Bailey Banks was found to have suffered acute disseminated encephalomyelitis (ADEM). This disease occurs in approximately 1 or 2 per million vaccine recipients, compared with 1 per 1,000 individuals infected with measles and 1 per 500 rubella infections. The court ruled that this is a type of pervasive developmental disorder, but made clear that it is not autism. Like the Poling case, anti-vaxers try to distort the truth to make their case. In the case of ADEM, vaccination helps reduce the risk of contracting the disease by reducing the likelihood of natural infection.
Despite the low standards of proof in the vaccine court (more likely than not, or 50% + a hair), no one has been able to establish a causal relationship between vaccines and autism.
In three of the best cases put forth by the anti-vax movement, the court ruled in all three that vaccines did not cause the individuals’ autism.
Before VICP, the media fueled fears about vaccines, leading to increases in law suits and many manufacturers halting production of vaccines altogether. The VICP was proposed by a coalition of government, health organization, and industry representatives, as well as physicians and ordinary citizens as a means to ensure a suitable supply of vaccines while allowing legal recourse to those injured by vaccines.
Individuals may still seek damages through the tort system, if they choose, though they must then prove not only that the vaccine caused the injury, but also that the manufacturer was at fault.
Vaccines in General
Pro-disease anti-vaxers want vaccines that are 100% safe. This is never going to happen, as all medicines carry some risk. However, the relative risk of injury from vaccines is significantly lower than the risk of injury from getting the disease naturally. For more information, see the CDC website.
Reduced vaccination rates lead to higher incidents of infection. This has been illustrated in the U.K. following Wakefield’s bogus study, in Germany in 2006 (including two deaths in unvaccinated children), in California, in MN (where an unvaccinated child died from hemophilus influenza type b).
Pro-disease anti-vaxers claim that “Big Pharma” makes lots of money from vaccines. If vaccination rates dropped, however, there would be an increase in preventable illnesses, many of which have high rates of complications resulting in hospitalization and expensive treatment. See the link about Germany above for information on costs associated with the measles outbreak there. The money to be made from the diseases far outweighs any money to be made from vaccines.
Pro-disease anti-vaxers claim that better hygiene has led to a decrease in disease, rather than vaccines. However, many of the diseases prevented by vaccines are airborne, and are not greatly impacted by improved sanitation or hygiene.
Pro-disease anti-vaxers claim that too many antigens (the parts that make the vaccines work) are given at once, ignoring that infants and children are exposed to thousands of antigens every day by touching things and putting their hands or the object in their mouth, through absorption or by inhaling.
They claim that combination shots should be avoided, and that parents should break up the vaccinations into individual vaccines and spread them out. However, this increases the total number of shots received, as well as exposure to those various “toxins” they hate so much.
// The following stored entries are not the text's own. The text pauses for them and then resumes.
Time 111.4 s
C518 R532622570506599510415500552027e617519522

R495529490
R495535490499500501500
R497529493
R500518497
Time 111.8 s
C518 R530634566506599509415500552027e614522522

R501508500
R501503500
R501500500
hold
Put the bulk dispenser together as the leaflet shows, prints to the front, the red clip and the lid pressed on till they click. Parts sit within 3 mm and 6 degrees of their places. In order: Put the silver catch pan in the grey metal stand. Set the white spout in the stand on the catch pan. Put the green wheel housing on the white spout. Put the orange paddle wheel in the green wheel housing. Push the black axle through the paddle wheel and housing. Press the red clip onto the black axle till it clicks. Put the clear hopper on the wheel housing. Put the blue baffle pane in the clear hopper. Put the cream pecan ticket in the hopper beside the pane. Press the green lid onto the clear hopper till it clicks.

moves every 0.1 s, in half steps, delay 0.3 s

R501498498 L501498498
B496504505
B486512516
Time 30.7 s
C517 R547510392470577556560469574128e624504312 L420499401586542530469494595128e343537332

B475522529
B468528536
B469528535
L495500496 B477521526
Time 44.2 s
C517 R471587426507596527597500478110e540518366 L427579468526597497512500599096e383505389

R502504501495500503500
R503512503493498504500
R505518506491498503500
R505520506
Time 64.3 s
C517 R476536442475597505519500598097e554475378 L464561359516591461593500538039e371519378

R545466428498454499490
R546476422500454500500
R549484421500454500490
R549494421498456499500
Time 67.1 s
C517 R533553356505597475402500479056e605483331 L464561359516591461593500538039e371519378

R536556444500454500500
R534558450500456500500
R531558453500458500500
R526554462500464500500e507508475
There have been no properly controlled studies establishing a causal link between vaccines and autism.
There have been numerous properly controlled studies sponsored and run by various people and organizations around the world that have shown no link between vaccines and autism.
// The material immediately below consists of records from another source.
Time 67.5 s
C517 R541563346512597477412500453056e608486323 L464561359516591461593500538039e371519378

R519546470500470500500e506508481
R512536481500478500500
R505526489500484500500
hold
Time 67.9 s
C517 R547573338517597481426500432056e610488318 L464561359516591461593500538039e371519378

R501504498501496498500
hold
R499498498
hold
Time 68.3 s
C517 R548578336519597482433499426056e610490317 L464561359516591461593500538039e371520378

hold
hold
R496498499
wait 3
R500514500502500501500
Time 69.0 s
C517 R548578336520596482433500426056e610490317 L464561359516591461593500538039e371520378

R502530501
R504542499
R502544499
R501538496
Population X and Vaccines/Autism
Pro-disease anti-vaxers claim the Amish do not vaccinate and do not have autism. This stems from a lie by Dan Olmsted from Age of Autism. The Amish do, in fact, vaccinate, and it appears that their rates of autism may be lower than in the general population.
Some claim that the Chinese do not have a word for autism (they do, it’s 自闭症 [zì bì zhèng]). And simply not having a word for the disease does not mean that it does not exist, merely that it is not recognized as a specific disorder. Did autism only afflict people after someone created the diagnosis? No, but it may have been called something else.
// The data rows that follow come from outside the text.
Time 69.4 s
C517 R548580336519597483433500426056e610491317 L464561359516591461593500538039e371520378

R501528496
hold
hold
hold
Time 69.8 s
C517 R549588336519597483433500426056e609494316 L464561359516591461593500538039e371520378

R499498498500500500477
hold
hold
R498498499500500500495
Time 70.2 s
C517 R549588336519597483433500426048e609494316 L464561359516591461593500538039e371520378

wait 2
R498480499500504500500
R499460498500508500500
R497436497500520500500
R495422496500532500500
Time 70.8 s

The same claim about the Chinese has been made about Somalis due to a recent article about Somalis in Minnesota. Again, lack of recognition does not mean that the disease never occurred in the population. Further, the cases in Minnesota do not have a consistent connection to vaccines. Some of those with autism have been vaccinated, some have not. Despite a lack of evidence, Generation Rescue (which runs Age of Autism) has told the Somali parents that vaccines were the cause.
Additional Resources

Sites for info on vaccine safety, efficacy and general information:
U.S. Centers for Disease Control and Prevention (CDC)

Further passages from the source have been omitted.